Joe Abercrombie plays with this idea a little in his "The First Law" trilogy, a great series of dark fantasy novels...The Gandalf character assembles a fellowship to go on an epic quest to retrieve a magical artifcat that his rival, the apparent dark lord of the series has sent his minions after....then Byaez (the Gandalf character) takes the object for himself when he finds it in the third novel and it's revealed it was his plan all along to basically dominate the world, and he uses the powerful magic from the artifact combined with blackmailing the Aragorn character into becoming King of a puppet Kingdom so that he can act as the power behind the throne....it's an interesting concept and Abercrombie's deconstructing of LOTR tropes is masterful
Elves really do love their epic one liners Galadriel: “All shall love me and despair” Celebrimbor: “All shall fear me and rejoice” We need more of them! Lol
Thanks for the video! It's interesting to see how evil can be brought about by the hand of someone who loves nature. I would be interested in seeing a what-if video about Smaegol. What would have happened if Bilbo hadn't taken his ring? Or what would have happened if he didn't betray Frodo in the end and overcome his lust for the ring?
So I either choose to be a inevitable Conscript for one of the many glorious conquests of Arda or become a nomad in the mostly forest lands where I'll get killed by some mystical beast... Well we're screwed
Hi guys. As a Noldor noble, she considered herself an exiled member of a group that, even if she didn't partake in their acctions, knew that the Doom of Mandos applied even to her, so she ruled over a small forested kingdom, a pale reminder of Doriath, because even Thingol had a carved dwelling in the middle of the woods, and she's living in a tree (a nice dweling, but, you know...). She remembers the deeds of her folk, and i think she's ashamed of that, and took the style of the most humble elves we know, the nandor (mabe there are some avari left, but we know nothing about them). As a noldor, she would take the ring, but as a nandor, she did not. Yes, she is mighty and beautiful, powerful, but she's humble. And that is one of the main themes of Tolkien's work, the christian values he hid in he's stories (even if this particular value it's not specifically christian), that rings a bell even for the fiercest atheist. Because they are human values, and i like to think that he understood that.

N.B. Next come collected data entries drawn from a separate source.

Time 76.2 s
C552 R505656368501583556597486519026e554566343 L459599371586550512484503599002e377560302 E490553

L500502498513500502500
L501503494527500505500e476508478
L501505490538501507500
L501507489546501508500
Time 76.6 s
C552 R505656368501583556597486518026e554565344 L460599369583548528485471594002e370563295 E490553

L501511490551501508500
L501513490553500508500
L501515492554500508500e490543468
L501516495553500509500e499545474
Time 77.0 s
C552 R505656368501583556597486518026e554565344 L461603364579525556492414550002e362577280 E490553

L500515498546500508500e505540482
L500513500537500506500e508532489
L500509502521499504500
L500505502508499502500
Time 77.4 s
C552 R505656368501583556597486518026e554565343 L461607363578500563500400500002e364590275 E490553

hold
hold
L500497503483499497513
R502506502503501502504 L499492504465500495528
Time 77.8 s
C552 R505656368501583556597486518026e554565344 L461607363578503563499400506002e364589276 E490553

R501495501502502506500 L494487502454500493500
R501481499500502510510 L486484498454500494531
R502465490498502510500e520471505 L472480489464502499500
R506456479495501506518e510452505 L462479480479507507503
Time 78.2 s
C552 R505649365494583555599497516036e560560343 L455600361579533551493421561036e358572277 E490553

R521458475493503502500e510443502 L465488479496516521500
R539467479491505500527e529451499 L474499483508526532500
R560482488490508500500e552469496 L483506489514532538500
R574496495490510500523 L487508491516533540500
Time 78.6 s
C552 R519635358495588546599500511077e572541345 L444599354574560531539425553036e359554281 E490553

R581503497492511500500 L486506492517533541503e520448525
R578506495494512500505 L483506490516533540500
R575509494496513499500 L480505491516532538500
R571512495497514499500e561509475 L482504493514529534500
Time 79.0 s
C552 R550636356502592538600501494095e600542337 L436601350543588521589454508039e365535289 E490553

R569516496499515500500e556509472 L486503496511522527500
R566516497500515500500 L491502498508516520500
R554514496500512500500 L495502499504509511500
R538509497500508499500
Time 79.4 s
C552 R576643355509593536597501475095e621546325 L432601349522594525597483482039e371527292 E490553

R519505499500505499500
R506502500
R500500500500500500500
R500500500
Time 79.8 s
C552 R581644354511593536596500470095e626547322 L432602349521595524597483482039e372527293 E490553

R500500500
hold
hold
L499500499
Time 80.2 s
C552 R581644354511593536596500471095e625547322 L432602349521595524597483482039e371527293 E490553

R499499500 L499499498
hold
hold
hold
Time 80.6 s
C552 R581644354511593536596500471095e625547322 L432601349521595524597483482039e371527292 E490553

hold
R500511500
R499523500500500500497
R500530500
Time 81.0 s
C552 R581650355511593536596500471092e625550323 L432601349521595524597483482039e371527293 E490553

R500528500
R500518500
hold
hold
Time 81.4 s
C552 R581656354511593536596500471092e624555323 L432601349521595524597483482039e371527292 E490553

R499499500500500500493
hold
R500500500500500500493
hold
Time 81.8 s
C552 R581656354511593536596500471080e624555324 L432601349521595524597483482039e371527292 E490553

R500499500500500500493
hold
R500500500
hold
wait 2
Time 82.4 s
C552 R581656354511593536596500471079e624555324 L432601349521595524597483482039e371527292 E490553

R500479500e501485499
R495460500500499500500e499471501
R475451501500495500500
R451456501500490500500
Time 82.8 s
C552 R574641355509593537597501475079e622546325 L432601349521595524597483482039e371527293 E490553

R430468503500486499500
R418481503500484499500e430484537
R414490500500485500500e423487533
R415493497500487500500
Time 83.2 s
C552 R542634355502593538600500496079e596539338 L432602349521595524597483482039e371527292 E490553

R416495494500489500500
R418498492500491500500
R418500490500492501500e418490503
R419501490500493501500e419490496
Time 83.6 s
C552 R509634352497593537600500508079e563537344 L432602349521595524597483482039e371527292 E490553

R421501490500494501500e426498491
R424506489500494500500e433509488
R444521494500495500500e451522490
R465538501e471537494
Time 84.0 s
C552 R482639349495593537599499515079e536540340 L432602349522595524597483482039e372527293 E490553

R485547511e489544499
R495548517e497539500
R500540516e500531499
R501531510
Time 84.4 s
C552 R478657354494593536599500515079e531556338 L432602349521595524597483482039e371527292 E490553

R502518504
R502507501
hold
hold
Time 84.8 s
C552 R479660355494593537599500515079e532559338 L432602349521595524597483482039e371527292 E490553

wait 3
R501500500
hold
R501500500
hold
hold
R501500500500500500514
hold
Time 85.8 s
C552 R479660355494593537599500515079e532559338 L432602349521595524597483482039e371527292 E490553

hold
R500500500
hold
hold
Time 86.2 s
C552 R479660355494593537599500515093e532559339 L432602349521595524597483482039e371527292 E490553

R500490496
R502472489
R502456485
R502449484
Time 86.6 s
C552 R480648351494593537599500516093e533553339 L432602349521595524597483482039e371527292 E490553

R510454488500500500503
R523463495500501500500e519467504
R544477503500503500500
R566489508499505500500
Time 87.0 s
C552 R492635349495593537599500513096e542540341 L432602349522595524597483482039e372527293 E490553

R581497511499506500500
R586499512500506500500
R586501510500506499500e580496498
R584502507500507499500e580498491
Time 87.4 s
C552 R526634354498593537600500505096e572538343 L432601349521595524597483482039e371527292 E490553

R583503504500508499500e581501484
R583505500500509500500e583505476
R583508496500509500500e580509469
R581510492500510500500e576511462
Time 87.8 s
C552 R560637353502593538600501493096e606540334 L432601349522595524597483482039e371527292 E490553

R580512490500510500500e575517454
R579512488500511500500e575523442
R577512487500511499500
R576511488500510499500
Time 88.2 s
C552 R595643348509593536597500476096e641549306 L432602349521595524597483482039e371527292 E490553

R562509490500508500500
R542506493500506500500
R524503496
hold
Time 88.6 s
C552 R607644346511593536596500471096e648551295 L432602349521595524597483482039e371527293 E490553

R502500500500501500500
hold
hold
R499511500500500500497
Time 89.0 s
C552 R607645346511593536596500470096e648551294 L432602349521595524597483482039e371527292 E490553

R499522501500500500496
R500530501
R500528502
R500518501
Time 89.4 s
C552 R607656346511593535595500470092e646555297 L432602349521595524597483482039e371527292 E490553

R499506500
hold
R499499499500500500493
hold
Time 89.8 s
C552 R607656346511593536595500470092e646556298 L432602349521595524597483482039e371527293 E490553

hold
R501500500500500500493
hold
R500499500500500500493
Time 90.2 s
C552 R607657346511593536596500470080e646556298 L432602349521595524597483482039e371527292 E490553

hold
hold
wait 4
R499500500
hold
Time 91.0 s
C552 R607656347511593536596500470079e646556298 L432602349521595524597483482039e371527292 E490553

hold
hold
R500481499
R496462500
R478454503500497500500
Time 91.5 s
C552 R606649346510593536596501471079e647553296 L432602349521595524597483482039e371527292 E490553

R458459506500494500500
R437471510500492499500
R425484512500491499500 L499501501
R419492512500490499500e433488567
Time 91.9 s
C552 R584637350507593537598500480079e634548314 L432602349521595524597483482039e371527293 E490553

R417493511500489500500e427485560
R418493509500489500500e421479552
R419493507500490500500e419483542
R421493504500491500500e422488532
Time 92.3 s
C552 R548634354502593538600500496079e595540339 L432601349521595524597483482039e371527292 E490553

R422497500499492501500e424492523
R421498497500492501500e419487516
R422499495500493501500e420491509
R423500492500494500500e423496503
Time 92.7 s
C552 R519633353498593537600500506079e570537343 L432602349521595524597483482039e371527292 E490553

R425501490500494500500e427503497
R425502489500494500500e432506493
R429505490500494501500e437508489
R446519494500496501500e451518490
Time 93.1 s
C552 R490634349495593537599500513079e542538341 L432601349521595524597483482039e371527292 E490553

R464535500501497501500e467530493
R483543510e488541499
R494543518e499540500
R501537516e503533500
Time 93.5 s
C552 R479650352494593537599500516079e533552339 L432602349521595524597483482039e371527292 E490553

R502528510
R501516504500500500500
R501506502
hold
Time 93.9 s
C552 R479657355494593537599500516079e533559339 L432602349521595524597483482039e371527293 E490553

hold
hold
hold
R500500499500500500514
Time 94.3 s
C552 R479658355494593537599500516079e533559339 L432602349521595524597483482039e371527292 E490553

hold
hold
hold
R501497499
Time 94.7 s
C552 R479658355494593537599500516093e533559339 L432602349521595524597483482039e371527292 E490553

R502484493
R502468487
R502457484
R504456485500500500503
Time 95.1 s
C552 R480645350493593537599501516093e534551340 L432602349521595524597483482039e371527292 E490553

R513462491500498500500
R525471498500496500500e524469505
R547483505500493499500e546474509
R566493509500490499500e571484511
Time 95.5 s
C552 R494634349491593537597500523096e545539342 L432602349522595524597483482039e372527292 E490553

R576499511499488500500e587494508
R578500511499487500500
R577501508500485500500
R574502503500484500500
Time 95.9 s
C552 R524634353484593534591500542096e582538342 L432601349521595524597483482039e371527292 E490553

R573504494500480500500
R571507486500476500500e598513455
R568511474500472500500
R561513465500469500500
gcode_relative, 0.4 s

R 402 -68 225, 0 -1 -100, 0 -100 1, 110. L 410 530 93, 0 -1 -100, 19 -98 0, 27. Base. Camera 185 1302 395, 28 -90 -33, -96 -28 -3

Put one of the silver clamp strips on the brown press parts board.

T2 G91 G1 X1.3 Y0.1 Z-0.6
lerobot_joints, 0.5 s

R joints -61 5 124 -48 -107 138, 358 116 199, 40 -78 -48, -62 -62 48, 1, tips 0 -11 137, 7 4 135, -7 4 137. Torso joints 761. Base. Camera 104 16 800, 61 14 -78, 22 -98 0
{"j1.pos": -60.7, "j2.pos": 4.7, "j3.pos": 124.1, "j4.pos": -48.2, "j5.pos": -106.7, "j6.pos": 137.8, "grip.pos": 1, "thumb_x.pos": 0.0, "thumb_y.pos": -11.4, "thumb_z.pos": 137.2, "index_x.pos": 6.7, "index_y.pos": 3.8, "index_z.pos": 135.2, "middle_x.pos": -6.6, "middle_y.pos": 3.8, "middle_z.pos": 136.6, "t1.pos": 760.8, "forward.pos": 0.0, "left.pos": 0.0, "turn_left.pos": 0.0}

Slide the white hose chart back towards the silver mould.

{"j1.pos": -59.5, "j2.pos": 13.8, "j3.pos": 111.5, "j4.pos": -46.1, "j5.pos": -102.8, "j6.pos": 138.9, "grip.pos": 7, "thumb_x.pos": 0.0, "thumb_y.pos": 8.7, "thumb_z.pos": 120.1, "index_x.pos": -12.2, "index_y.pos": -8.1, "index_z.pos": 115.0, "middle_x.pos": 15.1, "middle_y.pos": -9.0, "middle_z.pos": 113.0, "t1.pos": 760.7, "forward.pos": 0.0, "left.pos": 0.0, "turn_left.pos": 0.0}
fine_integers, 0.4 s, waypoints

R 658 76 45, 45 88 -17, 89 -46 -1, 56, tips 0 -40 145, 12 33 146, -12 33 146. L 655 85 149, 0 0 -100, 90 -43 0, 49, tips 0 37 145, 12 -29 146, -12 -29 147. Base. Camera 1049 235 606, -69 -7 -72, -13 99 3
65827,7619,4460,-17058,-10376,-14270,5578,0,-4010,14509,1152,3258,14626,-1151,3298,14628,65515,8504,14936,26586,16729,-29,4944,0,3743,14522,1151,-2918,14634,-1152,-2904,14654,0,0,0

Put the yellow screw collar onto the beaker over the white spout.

Oh my! What a dark and sad tale in the end. In this theory all did love Galadriel and despair....but the consequences of her powers conquered everything. Love how you told this. You gave it a feeling of such mystery and despair.
Hey guys, hope you enjoyed the video! I wanted to make this comment to apologize for the audio cutting out in my voice at certain points. Camtasia 9 is the software I've been using, but it is pretty terrible. I'm going to switch editing software, any thoughts on what I should switch to? Thank you!
Men of the West no worries, I'll take whatever u got. The content is legit and I don't think many of us are prudes about perfection
brian anderson Thank you, that's good to hear. I'll just keep trying to improve for you all!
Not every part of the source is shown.